Vanover: Frontier Justice in Golden

Originally published September 5, 2019

Early Washington Avenue.

Today marks the 160th anniversary of a notorious event in Golden history.

Golden was founded in June of 1859. By September of that year, the town was taking shape as a loose collection of tents and frame buildings. The downtown business district consisted of dry goods stores, a couple of small hotels, and several saloons.

Edgar Vanover was part owner of one of those saloons, and was known to have a vicious temper when drunk—which he often was. On September 5, 1859, Vanover sold his half of the saloon to his partner and went on to become extraordinarily drunk. He visited several bars that day, waving his gun, shooting at glassware, threatening the lives of several people and announcing that he would kill someone before the day was over. Eventually, he became too drunk to load his pistol, so he procured a knife and threatened people with that.

His fellow citizens chased him into a house on 12th Street (the approximate site of today’s Tributary Food Hall) and stood outside, debating whether to banish him from town or kill him. They concluded that if they banished Vanover, he would come back for vengeance, so the safest course was to kill him before he killed someone else. The group called to Vanover, telling him to come out and take his punishment. Surprisingly, he emerged without argument and put out his hands to be bound. The crowd marched him across the Ford Street bridge to a meat gallows, which was normally used to butcher cattle. A noose was placed around Vanover’s neck. The rope was thrown over the gallows and pulled by many hands until Vanover was dead.

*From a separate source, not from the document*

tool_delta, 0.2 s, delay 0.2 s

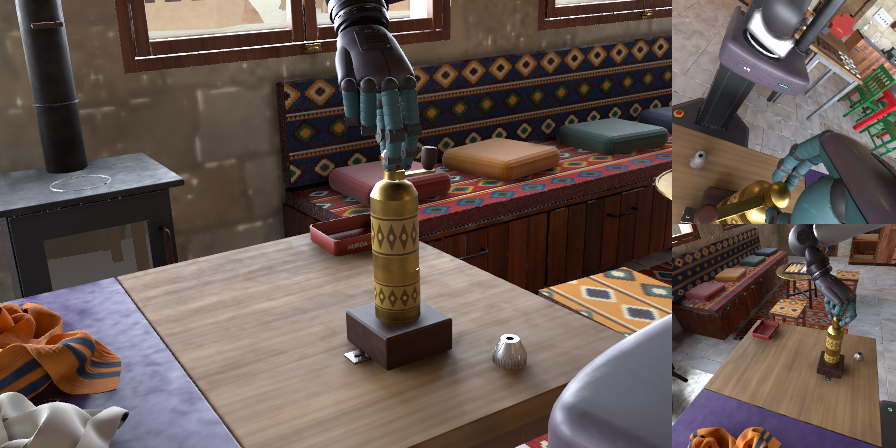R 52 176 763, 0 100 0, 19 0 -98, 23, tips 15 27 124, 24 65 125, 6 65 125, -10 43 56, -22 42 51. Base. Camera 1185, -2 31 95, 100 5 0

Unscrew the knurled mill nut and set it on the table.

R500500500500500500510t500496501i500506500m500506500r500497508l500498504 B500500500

This tale was told briefly in the September 10, 1859 edition of The Rocky Mountain News Weekly, in an article entitled “Full Particulars of the late Lynching Case at Golden City.” The article ended with the remark, “We refrain from extending our remarks, believing that all good citizens, when the circumstances are known, will uphold the people of Golden City in performing an act which they believed to be a duty they owed to themselves and the community at large.”

The story was retold, with more detail, in the October 5, 1922 edition of the Colorado Transcript. That article was based on interviews with people who had been present for the hanging.

A 1933 story in the Colorado School of Mines Oredigger retold the story, with several embellishments. That article concluded by saying that the culprit was “attached to a cottonwood.”

Over the years, the idea that Vanover had been hanged from a cottonwood became part of local folklore. The presence of an exceptionally large cottonwood near the site of the execution added credence to that story, and the tree became known as “the hanging tree.”

In 2006, the City cut down the aged tree, created a park where the hanging occurred, and named the park for Vanover. Golden may be unique in having a City park named after a man who was lynched by the community.